Qualitative data will be imported into NVivo 12 software (Doncaster, Australia) for analysis. We intend to conduct a detailed thematic analysis on this data [29]. Open coding will proceed in a line-by-line fashion that will make use of a preliminary coding template (Table 1). Codes will be added inductively throughout the process of data analysis. Focused coding will be achieved by thoroughly reviewing codes and grouping them into similar groups that will be abstracted to themes.

Table 1 Preliminary coding template

Discussion

Individuals who are experiencing homelessness are known to have a higher incidence of diabetes-related adverse outcomes. There are many contributing factors to this disparity, including poorer access to medical care, financial barriers to medications and supplies, lack of trust with healthcare providers, and competing priorities. Additionally, a significant contributor to the disparities in outcomes is likely related to the fact that diabetes care is often not tailored to the specific needs and challenges of those experiencing homelessness.

Limitations

Given the significant heterogeneity in the types of interventions and the outcomes reported, we are not anticipating being able to meta-analyze the results of our review. Therefore, in all likelihood, we will be unable to provide any insight into the most helpful or successful aspects of various programs. However, we feel that our review will be valuable, providing direction for future research and practice by sharing information about the types of programs that have been implemented.

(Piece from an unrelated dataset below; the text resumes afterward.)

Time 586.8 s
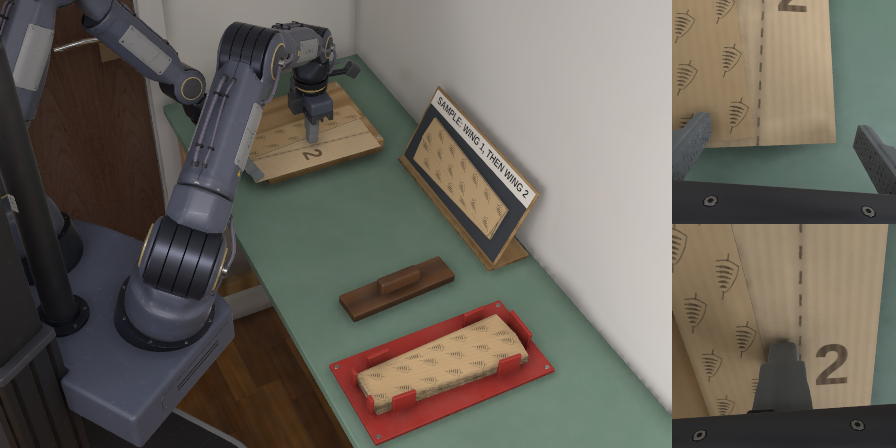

The success and usefulness of this review is fully contingent upon organizations producing some form of written record or report documenting their experiences that are able to be found through online searches. It is entirely possible that many organizations will not have such documentation available. In such cases, we will be unable to include these programs in our report.

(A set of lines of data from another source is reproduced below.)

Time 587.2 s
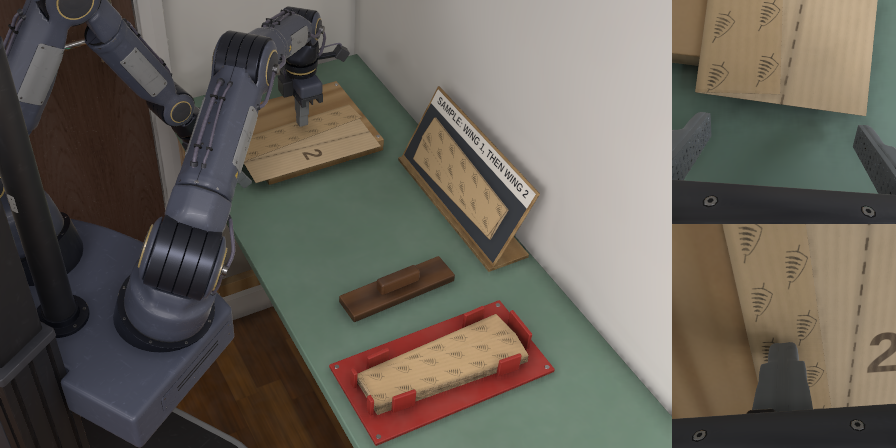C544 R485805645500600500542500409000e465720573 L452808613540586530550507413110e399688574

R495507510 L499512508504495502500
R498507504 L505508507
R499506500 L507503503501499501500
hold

Conclusion and implications

Undoubtedly, organizations dedicated to improving diabetes care, and those whose mandate is to care for those experiencing homelessness, have noticed the significant care gap for this population, and have devised programs to address this problem. However, since much of this innovative work is likely happening on the ground in community-based organizations and individual practices, knowledge of novel programs and innovations is less likely to be disseminated across regional jurisdictions. The purpose of this review is to gather, synthesize, and disseminate the learnings across organizations. It is our hope that those considering implementing programs or new approaches to diabetes care for individuals experiencing homelessness will be able to reference our review as they plan their services to profit from the learnings of others.